T G H Strehlow
Page 13
Mrs Strehlow had scarcely been able to spare the time for listening to Theo’s story, for she was a very busy and worried woman. As soon as he had walked away, she rushed back into the log cabin to attend to her husband. The latter was clearly approaching the end of his physical strength. On leaving Henbury he had still been hopeful of reaching at least the Overland Telegraph Line at Horseshoe Bend. But the fifty-five-mile journey from Henbury to Idracowra had shattered even his iron will. Travelling through the Britannia Sandhills had been for him one long nightmare. The horses had to be flogged to the top of every dune, and the team in harness had to be changed frequently. The loud bursts of shouting at the horses by Heinrich and Hesekiel sitting in the front seat, and the continual crack of the lashing coach-whip either to the side of the sweating team or on their trembling rumps, had deafened, and at times almost maddened, his ears. Nor had things become easier for him during the final twelve miles’ drive into Idracowra. The heat of the sun had proved almost too much for the strength of a man who was beginning to sense that he might be embarked on his death journey; and he knew that he could not face the road any longer by day in these blazing heat-wave conditions.

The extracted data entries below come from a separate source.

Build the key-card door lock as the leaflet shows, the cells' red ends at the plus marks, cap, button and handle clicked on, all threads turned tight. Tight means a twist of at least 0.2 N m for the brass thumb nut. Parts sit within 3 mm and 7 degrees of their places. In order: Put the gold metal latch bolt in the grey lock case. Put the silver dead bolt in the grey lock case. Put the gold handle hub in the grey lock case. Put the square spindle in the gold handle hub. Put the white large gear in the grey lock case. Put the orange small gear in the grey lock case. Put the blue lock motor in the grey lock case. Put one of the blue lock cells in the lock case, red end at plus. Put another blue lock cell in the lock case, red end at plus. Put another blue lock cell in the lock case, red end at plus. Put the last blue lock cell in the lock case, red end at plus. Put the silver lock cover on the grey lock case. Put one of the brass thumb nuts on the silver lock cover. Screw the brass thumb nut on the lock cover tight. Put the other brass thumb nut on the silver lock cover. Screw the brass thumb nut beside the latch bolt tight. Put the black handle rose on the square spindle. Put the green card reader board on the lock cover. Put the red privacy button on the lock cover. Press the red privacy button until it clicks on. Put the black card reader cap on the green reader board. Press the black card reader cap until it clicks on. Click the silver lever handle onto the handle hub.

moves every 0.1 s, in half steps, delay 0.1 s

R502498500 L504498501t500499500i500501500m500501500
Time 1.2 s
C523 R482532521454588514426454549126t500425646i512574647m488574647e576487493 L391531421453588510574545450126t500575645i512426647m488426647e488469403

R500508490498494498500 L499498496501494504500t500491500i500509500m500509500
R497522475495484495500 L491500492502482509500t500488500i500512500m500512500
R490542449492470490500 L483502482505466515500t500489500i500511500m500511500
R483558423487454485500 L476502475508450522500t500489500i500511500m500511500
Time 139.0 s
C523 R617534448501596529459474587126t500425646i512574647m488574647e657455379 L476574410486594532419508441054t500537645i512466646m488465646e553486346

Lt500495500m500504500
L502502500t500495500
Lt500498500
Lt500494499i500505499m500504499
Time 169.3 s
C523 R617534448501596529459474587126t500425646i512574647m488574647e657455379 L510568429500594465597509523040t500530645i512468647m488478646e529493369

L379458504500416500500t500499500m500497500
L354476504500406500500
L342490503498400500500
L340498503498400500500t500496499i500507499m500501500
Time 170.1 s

Travelling by night, in the absence of proper wagon tracks and buggy lamps, seemed completely out of the question; and, finally, his physical condition was worsening much more rapidly than he had anticipated. In spite of the streams of sweat that had been pouring out from his body during these excessively hot travelling days, his limbs had swollen very considerably since his departure from Hermannsburg. He had to sit upright in a chair, day and night, for almost a fortnight already; and he could no longer even lean back in his chair, since he would then feel immediately the pressure of the internal fluids against his lungs – an excruciating pressure which produced agonising jabs of pain and threatened to stop him from breathing at all. In order to rest or to sleep he had to lean forward and cup his chin in his hands, supporting his weary arms on his shapelessly swollen knees. A certain amount of pain was ever present now. It left him completely only when he had been drugged by his nightcap of laudanum.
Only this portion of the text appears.